Codeless Deep Learning of COVID-19 Chest X-Ray Image Dataset with KNIME Analytics Platform

Affiliations
  • 1Institute of Medical & Biological Engineering, Medical Research Center, Seoul National University College of Medicine, Seoul, Korea
  • 2Department of Biomedical Engineering, Chungnam National University College of Medicine, Daejeon, Korea
  • 3Transdisciplinary Department of Medicine and Advanced Technology, Seoul National University Hospital, Seoul, Korea
  • 4Department of Surgery, Seoul National University College of Medicine, Seoul, Korea
  • 5Department of Biomedical Engineering, Seoul National University College of Medicine, Seoul, Korea

Abstract


Objectives
This paper proposes a method for computer-assisted diagnosis of coronavirus disease 2019 (COVID-19) through chest X-ray imaging using a deep learning model without writing a single line of code using the Konstanz Information Miner (KNIME) analytics platform.
Methods
We obtained 155 samples of posteroanterior chest X-ray images from COVID-19 open dataset repositories to develop a classification model using a simple convolutional neural network (CNN). All of the images contained diagnostic information for COVID-19 and other diseases. The model would classify whether a patient was infected with COVID-19 or not. Eighty percent of the images were used for model training, and the rest were used for testing. The graphic user interface-based programming in the KNIME enabled class label annotation, data preprocessing, CNN model training and testing, performance evaluation, and so on.
Results
1,000 epochs training were performed to test the simple CNN model. The lower and upper bounds of positive predictive value (precision), sensitivity (recall), specificity, and f-measure are 92.3% and 94.4%. Both bounds of the model’s accuracies were equal to 93.5% and 96.6% of the area under the receiver operating characteristic curve for the test set.
Conclusions
In this study, a researcher who does not have basic knowledge of python programming successfully performed deep learning analysis of chest x-ray image dataset using the KNIME independently. The KNIME will reduce the time spent and lower the threshold for deep learning research applied to healthcare.

Keyword

COVID-19, Mass Chest X-Ray, Diagnosis, Computer Assisted, Deep Learning, KNIME

Figure

  • Figure 1 Installation procedures of Anaconda.

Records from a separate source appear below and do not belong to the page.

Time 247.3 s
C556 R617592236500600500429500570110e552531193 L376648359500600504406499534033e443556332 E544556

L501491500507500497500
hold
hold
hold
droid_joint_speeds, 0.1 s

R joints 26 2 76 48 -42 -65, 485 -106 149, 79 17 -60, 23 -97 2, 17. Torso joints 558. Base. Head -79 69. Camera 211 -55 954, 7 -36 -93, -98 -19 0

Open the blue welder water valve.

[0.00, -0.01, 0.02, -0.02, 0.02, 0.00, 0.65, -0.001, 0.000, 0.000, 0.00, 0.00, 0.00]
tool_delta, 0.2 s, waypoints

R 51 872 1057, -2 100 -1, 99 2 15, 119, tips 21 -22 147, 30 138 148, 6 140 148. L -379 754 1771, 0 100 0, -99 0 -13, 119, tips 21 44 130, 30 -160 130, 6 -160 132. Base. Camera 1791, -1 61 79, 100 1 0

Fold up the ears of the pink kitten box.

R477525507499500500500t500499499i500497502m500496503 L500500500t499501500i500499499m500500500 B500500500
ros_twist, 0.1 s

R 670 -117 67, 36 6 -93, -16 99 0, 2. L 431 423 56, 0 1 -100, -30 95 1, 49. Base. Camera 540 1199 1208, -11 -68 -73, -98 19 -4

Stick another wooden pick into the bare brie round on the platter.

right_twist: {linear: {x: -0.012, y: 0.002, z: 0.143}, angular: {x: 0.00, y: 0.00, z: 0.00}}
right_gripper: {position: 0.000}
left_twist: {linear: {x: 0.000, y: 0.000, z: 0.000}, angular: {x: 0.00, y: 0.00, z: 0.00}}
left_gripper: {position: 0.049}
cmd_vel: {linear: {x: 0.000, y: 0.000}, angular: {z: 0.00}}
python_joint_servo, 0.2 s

  • Figure 2 Installation procedures of extensions. (A) KNIME extensions should be installed to execute deep learning model. (B) Select “KNIME Deep Learning – Keras Integration.” (C) Select “KNIME Image Processing,” “KNIME Image Processing – Deep Learning Extension,” and “KNIME Image Processing – Python Extensions.” (D) Click “Finish.” (E) Agree to “License agreements.” (F) Restart.

  • Figure 3 Conda and Deep Learning Conda environment setting. (A) Select “Python3.” (B) Create “New Conda environment.” (C) Create Python environment in which correct version is matched automatically. (D) Select “Use Special Deep Learning Configuration as Defined Below.” (E) Create “New Deep Learning Conda environment.” (F) Create deep learning environment in which correct version is matched automatically.

  • Figure 4 Example of overall preprocessing flow. (A) All nodes for preprocessing. (B) Import filenames of a dataset. (C) Sort by filenames. (D) Classify files as “positive” or “negative.” (E) Perform stratified sampling and Open “Load and Preprocess Images” node by right-clicking the node→component→open. (F) Import components. (G) Add image column before filename column. (H) Normalize images. (I) Resize images by 150 × 150. (J) Filter out other columns except image and class columns.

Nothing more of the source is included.